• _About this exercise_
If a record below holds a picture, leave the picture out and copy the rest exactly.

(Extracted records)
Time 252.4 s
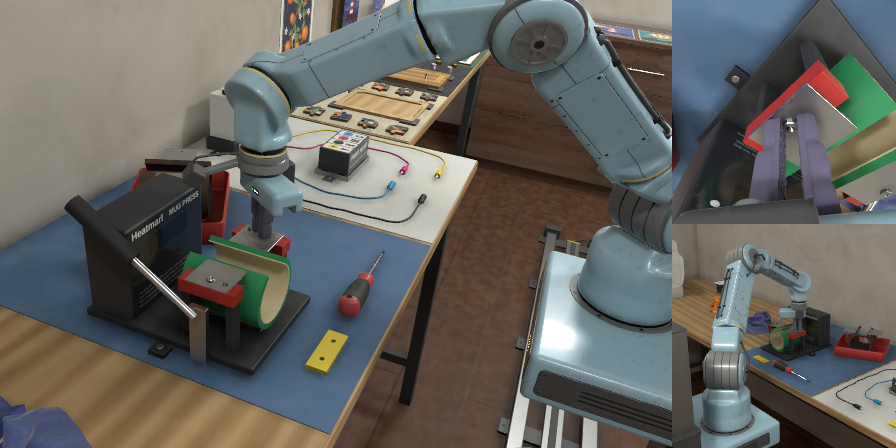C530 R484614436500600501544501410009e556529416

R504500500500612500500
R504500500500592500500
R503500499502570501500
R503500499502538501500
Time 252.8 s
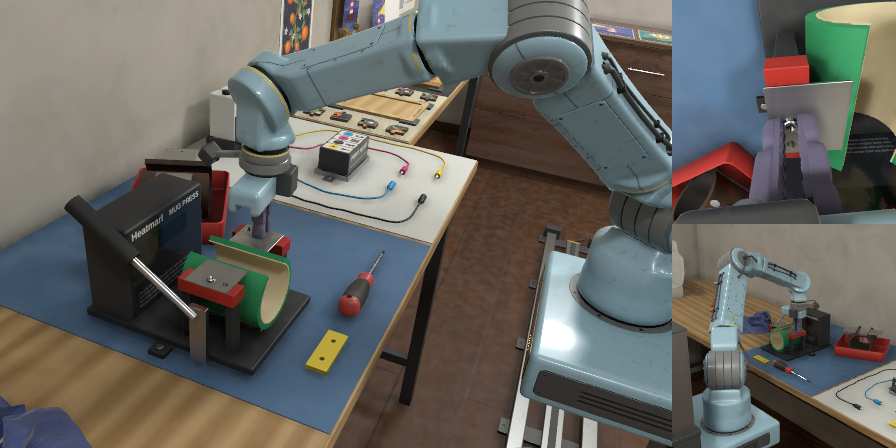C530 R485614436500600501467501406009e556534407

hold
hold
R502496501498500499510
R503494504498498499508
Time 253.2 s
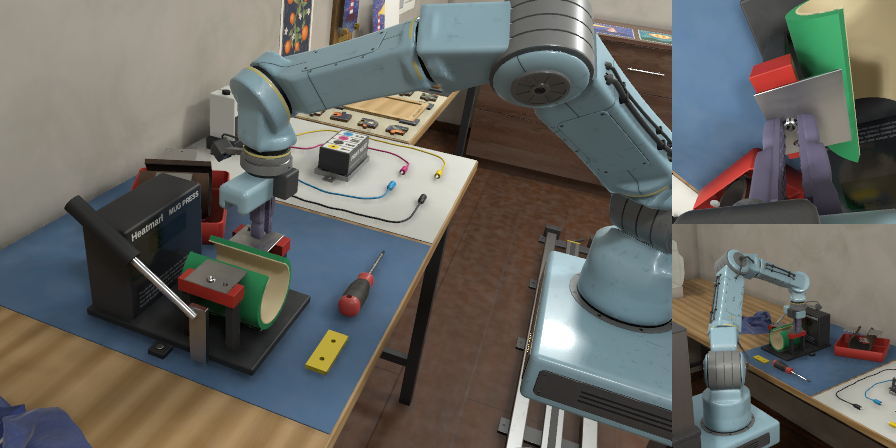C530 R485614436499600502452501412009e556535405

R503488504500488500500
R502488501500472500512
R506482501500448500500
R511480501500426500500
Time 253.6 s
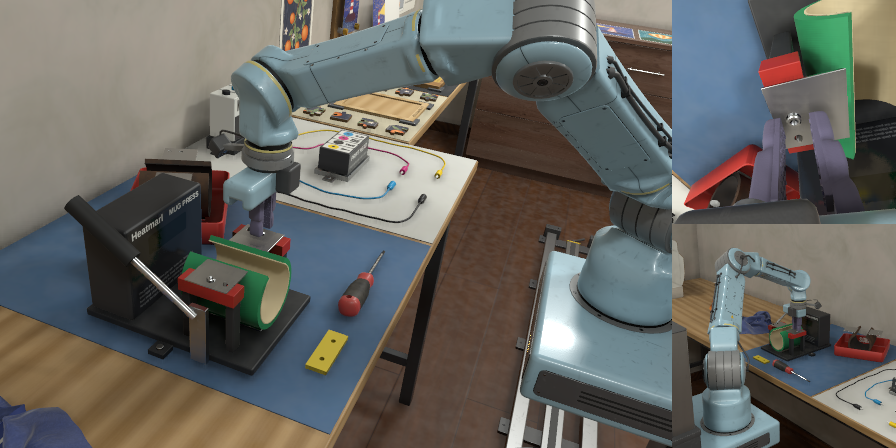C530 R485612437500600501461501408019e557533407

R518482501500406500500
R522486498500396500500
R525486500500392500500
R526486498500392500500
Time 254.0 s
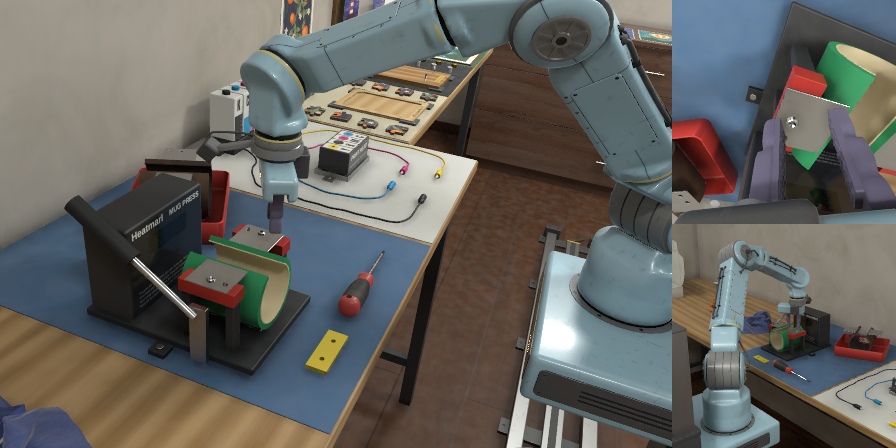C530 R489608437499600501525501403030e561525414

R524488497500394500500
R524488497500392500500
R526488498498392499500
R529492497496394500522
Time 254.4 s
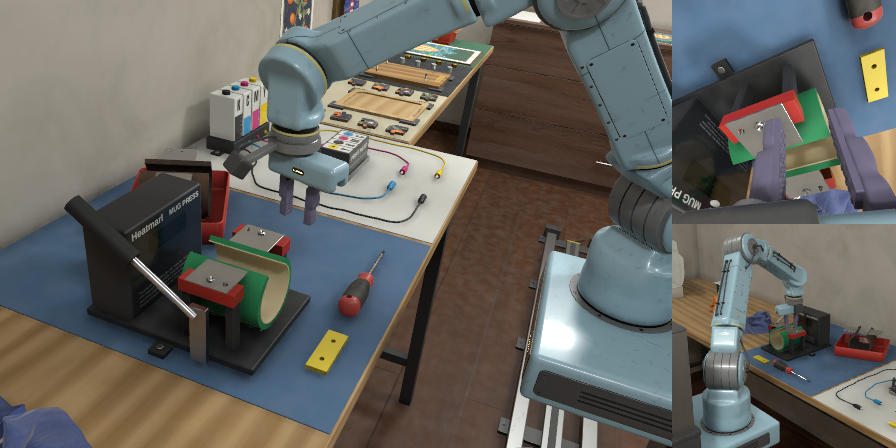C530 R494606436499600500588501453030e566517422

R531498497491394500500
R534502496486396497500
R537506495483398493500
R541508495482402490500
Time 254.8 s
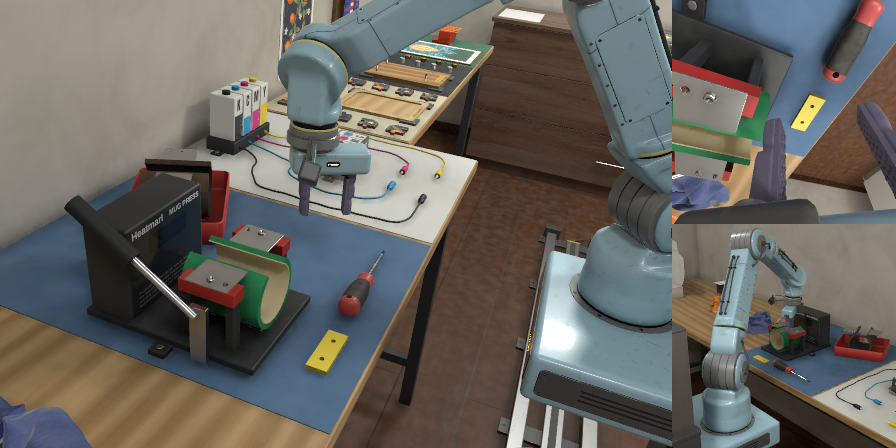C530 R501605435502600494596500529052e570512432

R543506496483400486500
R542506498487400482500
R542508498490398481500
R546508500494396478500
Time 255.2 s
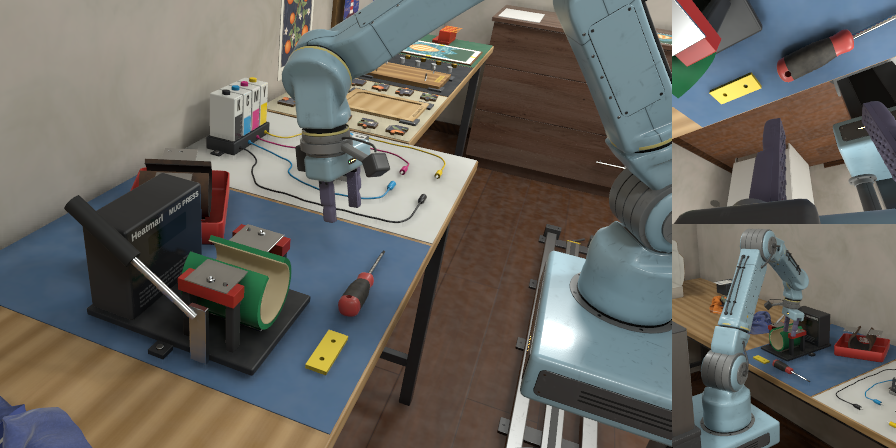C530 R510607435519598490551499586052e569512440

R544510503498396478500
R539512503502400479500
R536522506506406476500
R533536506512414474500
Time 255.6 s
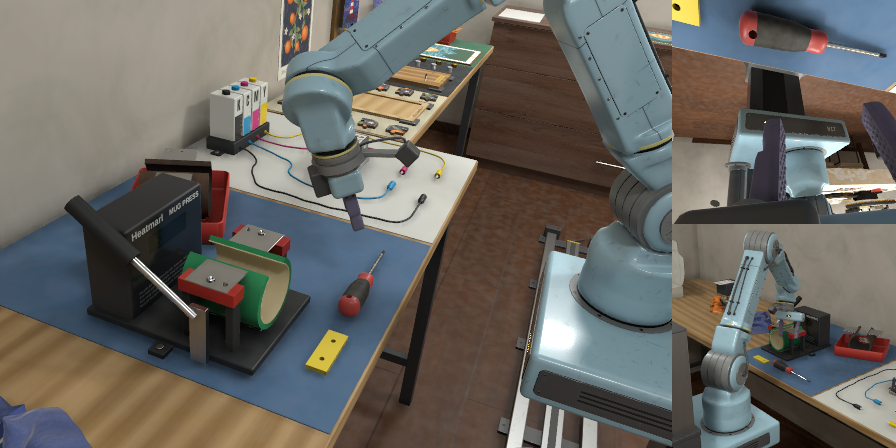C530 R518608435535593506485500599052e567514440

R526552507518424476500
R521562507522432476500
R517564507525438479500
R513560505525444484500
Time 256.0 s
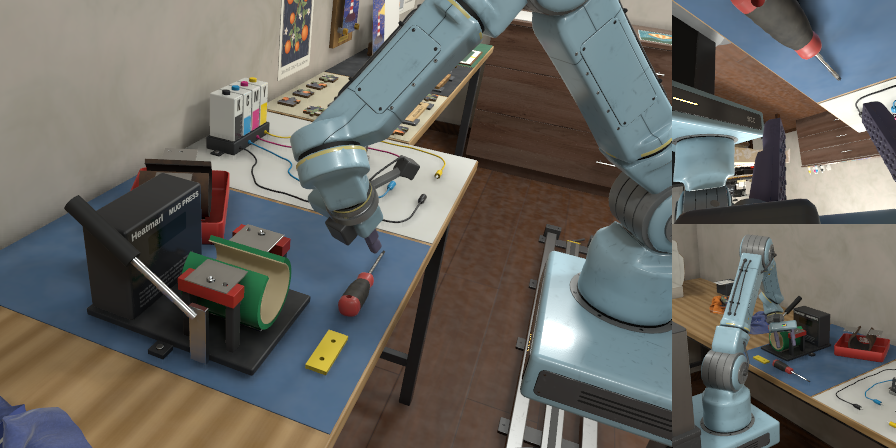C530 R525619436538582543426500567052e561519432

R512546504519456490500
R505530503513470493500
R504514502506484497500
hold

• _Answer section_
Time 252.4 s
C530 R484614436500600501544501410009e556529416

R504500500500612500500
R504500500500592500500
R503500499502570501500
R503500499502538501500
Time 252.8 s
C530 R485614436500600501467501406009e556534407

hold
hold
R502496501498500499510
R503494504498498499508
Time 253.2 s
C530 R485614436499600502452501412009e556535405

R503488504500488500500
R502488501500472500512
R506482501500448500500
R511480501500426500500
Time 253.6 s
C530 R485612437500600501461501408019e557533407

R518482501500406500500
R522486498500396500500
R525486500500392500500
R526486498500392500500
Time 254.0 s
C530 R489608437499600501525501403030e561525414

R524488497500394500500
R524488497500392500500
R526488498498392499500
R529492497496394500522
Time 254.4 s
C530 R494606436499600500588501453030e566517422

R531498497491394500500
R534502496486396497500
R537506495483398493500
R541508495482402490500
Time 254.8 s
C530 R501605435502600494596500529052e570512432

R543506496483400486500
R542506498487400482500
R542508498490398481500
R546508500494396478500
Time 255.2 s
C530 R510607435519598490551499586052e569512440

R544510503498396478500
R539512503502400479500
R536522506506406476500
R533536506512414474500
Time 255.6 s
C530 R518608435535593506485500599052e567514440

R526552507518424476500
R521562507522432476500
R517564507525438479500
R513560505525444484500
Time 256.0 s
C530 R525619436538582543426500567052e561519432

R512546504519456490500
R505530503513470493500
R504514502506484497500
hold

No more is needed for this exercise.